Cherokee denied this, arguing that it had always acted in the interests of its shareholders. It's hard to see how. First, Cherokee had the insane idea of launching a 'babes on the green' caddy service, whereby nubile women would accompany golfers around the fairway, offering them advice on what to do with their mashie niblicks.
Then there was the inspired idea of riding the dotcom boom by investing what was purported to be £800,000 in a failed internet venture so that the clubs' delights could be viewed online.
Not content with all this, the company decided it would be a brilliant idea to buy a chain of fitness clubs. It approached Fitstop, launched by former Olympic athlete Sally Gunnell. Cherokee managing director David Peters argued that the deal made strategic sense. 'People who work out also go table dancing,' Peters told an incredulous City.
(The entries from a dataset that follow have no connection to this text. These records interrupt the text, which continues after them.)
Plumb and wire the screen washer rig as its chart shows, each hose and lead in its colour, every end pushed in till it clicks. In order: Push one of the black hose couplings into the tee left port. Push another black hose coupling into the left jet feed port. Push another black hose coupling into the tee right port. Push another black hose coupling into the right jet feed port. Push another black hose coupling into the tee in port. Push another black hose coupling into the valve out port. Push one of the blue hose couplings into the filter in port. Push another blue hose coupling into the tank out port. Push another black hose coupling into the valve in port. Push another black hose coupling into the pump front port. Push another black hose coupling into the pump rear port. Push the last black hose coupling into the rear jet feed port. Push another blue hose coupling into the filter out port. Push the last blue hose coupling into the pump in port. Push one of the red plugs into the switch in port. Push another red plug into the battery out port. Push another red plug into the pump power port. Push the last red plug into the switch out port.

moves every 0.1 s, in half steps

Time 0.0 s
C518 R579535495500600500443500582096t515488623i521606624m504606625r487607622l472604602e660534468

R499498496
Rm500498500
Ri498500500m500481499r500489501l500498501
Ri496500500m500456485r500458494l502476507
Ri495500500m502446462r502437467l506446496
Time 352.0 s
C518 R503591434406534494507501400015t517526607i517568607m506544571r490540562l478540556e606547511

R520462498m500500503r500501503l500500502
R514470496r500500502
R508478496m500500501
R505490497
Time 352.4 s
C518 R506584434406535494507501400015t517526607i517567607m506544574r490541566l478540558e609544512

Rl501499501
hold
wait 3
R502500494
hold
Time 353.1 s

To top it all, his firm failed to understand the most important rules of the table-dancing industry: don't make your clubs exclusive and do pick the right locations. But Cherokee's were for members only. It opened clubs in such salubrious places as Watford. And even those in more prestigious locations such as London's Tower Bridge area had to close at 11pm, completely missing the after-pub trade.
Given the industry's seedy reputation and its apparent lack of fiduciary responsibility, big operators such as FYEO and Stringfellows are now grappling with a conundrum. By their estimates the industry is ripe for growth. They want to go to the City to raise the funds to expand. 'The way forward is the plc route,' says Peter Stringfellow, who wants to launch clubs in Birmingham, Manchester and Paris. 'The City has to take notice of this business. Soon there will be a number of plcs in this industry.'
But although Square Mile types may like the clubs for corporate hospitality, they no longer want to invest in them, having had their fingers burnt already. 'Wherever there are high profits there are risks,' Nicie concedes.
Which is why the remaining UK operators fear the US invasion. The big US and Canadian operators, some of whom have more than 20 years' experience at running table dancing clubs, are now looking to muscle in on this side of the Atlantic, where they foresee huge opportunities.
Already the bafflingly named Spearmint Rhino, which with 31 US clubs, 3,500 employees and a turnover of $60m, is one of the industry's biggest groups, has launched its first club in central London. The founder, former policeman John Gray, who started the business when he was 18, wants to open another 20 UK lap dancing venues.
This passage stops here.